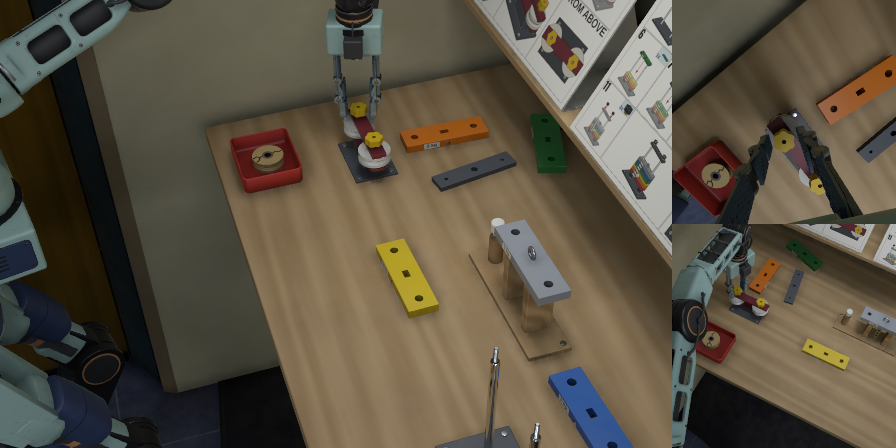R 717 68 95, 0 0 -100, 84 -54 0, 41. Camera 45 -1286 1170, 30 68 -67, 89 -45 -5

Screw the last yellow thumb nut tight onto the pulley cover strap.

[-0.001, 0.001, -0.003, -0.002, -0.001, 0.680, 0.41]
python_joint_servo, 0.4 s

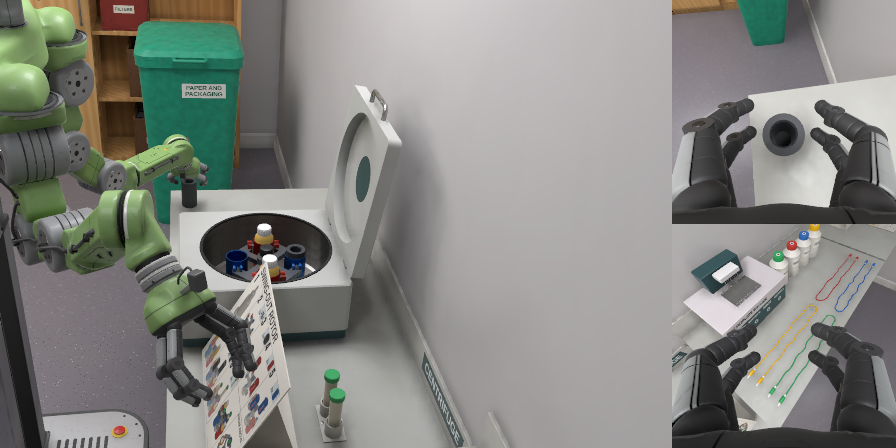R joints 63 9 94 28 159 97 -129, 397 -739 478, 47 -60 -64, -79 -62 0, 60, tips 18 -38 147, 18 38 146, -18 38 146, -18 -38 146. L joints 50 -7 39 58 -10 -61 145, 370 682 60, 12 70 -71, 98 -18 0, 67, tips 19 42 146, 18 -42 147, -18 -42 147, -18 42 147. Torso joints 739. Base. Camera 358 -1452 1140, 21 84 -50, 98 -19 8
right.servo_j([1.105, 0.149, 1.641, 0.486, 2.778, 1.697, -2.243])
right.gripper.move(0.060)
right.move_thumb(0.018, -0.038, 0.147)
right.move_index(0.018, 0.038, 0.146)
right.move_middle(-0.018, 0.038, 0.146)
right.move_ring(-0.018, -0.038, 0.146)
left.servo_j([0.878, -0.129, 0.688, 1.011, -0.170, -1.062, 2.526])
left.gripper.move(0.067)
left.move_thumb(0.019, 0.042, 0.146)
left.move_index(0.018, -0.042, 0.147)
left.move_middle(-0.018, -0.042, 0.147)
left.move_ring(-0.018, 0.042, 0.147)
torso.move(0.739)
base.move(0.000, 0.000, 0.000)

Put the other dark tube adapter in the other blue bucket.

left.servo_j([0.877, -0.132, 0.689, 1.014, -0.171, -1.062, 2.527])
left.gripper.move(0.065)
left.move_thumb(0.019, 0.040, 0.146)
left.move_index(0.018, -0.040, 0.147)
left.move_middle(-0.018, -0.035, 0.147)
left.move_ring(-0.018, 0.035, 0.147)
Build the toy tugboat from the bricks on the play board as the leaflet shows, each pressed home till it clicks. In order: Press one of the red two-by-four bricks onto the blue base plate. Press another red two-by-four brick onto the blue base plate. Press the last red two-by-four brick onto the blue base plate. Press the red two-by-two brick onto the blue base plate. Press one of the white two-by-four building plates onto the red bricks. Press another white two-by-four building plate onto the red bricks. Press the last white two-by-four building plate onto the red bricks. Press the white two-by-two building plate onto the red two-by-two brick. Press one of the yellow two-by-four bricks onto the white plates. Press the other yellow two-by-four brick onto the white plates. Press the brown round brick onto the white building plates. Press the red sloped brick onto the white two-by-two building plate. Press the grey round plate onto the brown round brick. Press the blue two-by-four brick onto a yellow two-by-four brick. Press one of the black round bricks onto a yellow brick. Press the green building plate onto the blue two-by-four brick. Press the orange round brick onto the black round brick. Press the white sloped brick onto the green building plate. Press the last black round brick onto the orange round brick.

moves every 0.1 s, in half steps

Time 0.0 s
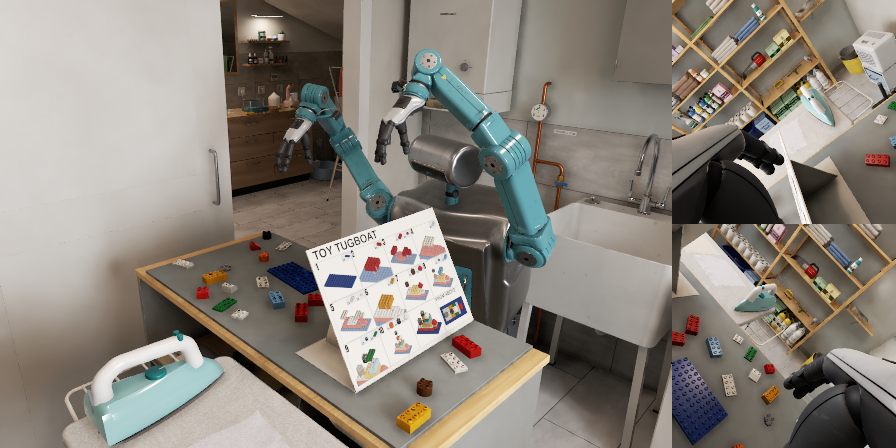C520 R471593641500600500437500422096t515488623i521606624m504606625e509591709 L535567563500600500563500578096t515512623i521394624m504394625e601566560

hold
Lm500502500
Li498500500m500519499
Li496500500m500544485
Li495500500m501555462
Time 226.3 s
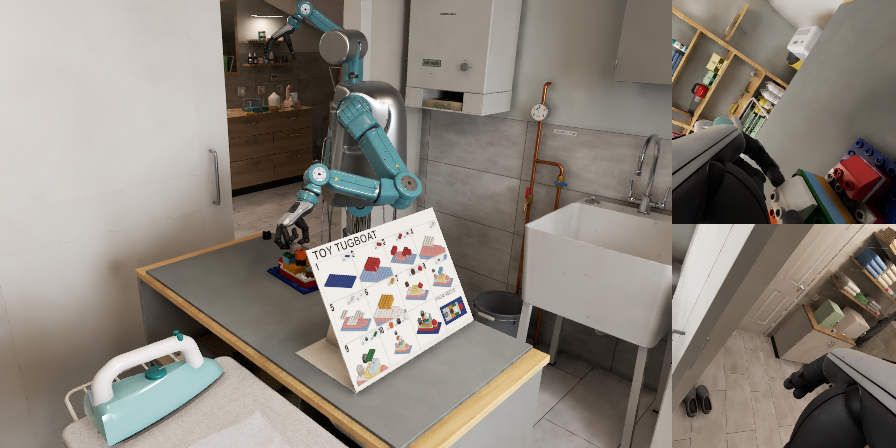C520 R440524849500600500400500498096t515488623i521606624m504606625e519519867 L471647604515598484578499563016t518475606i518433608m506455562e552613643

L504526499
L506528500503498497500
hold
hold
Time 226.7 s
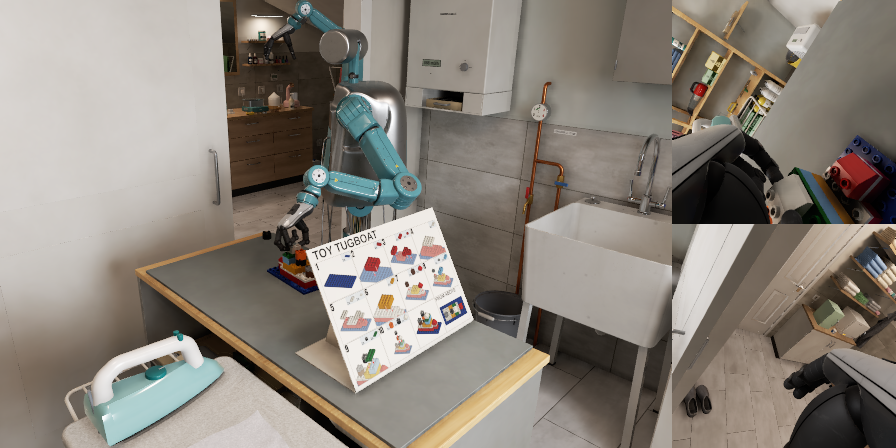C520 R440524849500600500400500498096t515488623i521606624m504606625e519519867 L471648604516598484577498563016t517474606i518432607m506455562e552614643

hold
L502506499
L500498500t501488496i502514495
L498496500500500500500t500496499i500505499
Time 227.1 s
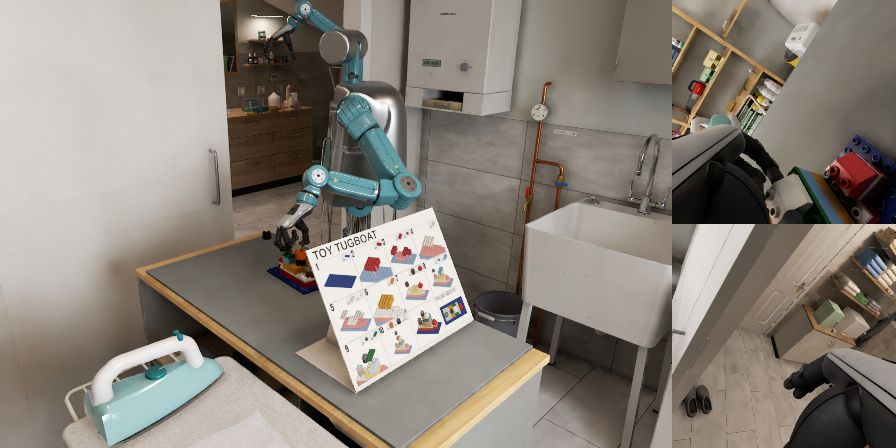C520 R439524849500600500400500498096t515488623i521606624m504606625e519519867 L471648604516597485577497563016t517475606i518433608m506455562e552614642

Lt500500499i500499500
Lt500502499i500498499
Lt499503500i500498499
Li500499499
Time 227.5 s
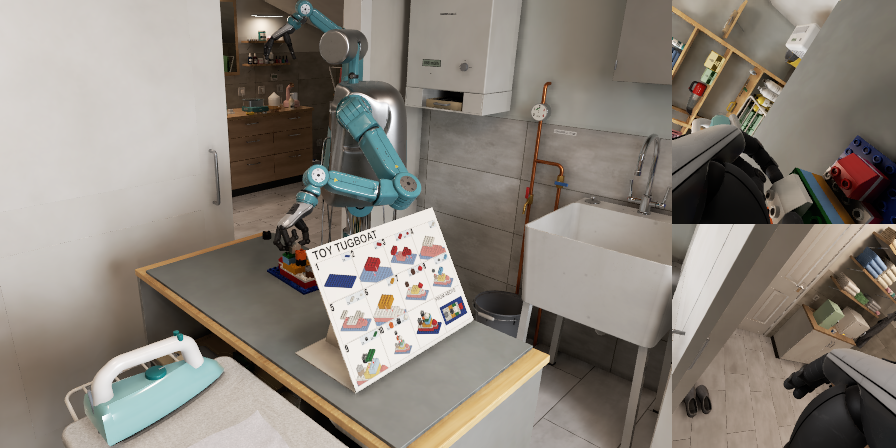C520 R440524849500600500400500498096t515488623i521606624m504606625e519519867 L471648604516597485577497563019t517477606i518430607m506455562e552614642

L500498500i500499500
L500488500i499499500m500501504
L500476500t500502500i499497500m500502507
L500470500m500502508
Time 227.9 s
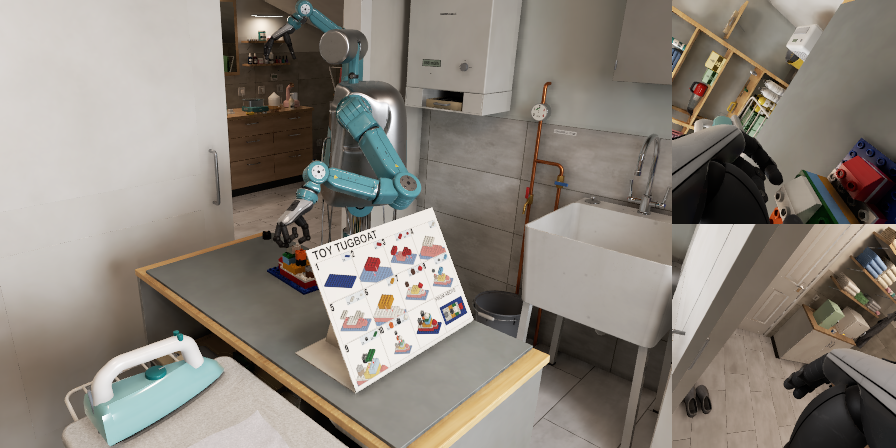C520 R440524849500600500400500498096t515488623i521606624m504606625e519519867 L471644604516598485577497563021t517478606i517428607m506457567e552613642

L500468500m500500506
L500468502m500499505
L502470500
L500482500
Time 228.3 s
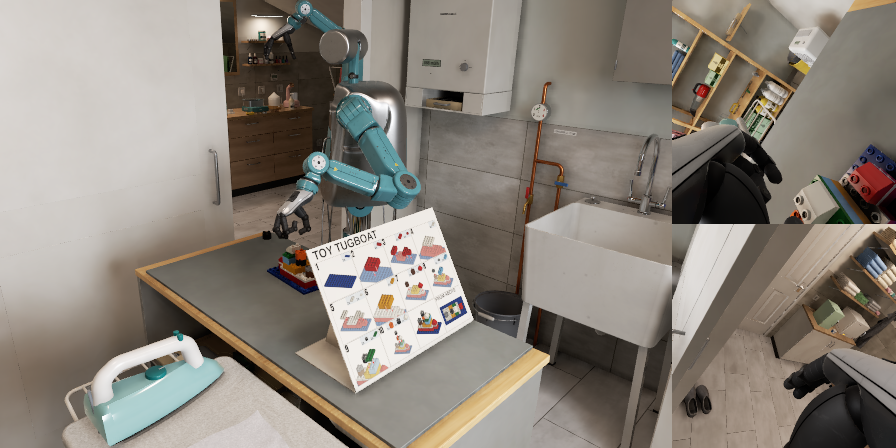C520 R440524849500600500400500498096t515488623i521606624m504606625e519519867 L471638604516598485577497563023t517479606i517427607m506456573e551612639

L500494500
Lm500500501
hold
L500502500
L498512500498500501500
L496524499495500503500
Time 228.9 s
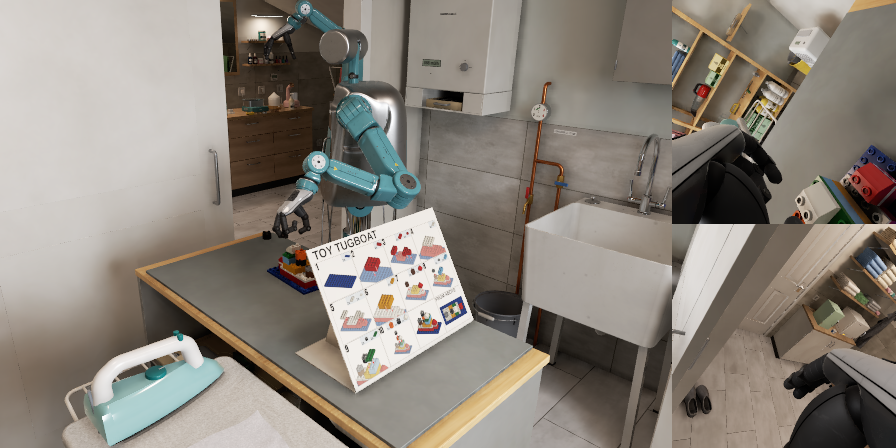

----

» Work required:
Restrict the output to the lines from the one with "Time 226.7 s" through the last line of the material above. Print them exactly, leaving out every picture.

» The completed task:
Time 226.7 s
C520 R440524849500600500400500498096t515488623i521606624m504606625e519519867 L471648604516598484577498563016t517474606i518432607m506455562e552614643

hold
L502506499
L500498500t501488496i502514495
L498496500500500500500t500496499i500505499
Time 227.1 s
C520 R439524849500600500400500498096t515488623i521606624m504606625e519519867 L471648604516597485577497563016t517475606i518433608m506455562e552614642

Lt500500499i500499500
Lt500502499i500498499
Lt499503500i500498499
Li500499499
Time 227.5 s
C520 R440524849500600500400500498096t515488623i521606624m504606625e519519867 L471648604516597485577497563019t517477606i518430607m506455562e552614642

L500498500i500499500
L500488500i499499500m500501504
L500476500t500502500i499497500m500502507
L500470500m500502508
Time 227.9 s
C520 R440524849500600500400500498096t515488623i521606624m504606625e519519867 L471644604516598485577497563021t517478606i517428607m506457567e552613642

L500468500m500500506
L500468502m500499505
L502470500
L500482500
Time 228.3 s
C520 R440524849500600500400500498096t515488623i521606624m504606625e519519867 L471638604516598485577497563023t517479606i517427607m506456573e551612639

L500494500
Lm500500501
hold
L500502500
L498512500498500501500
L496524499495500503500
Time 228.9 s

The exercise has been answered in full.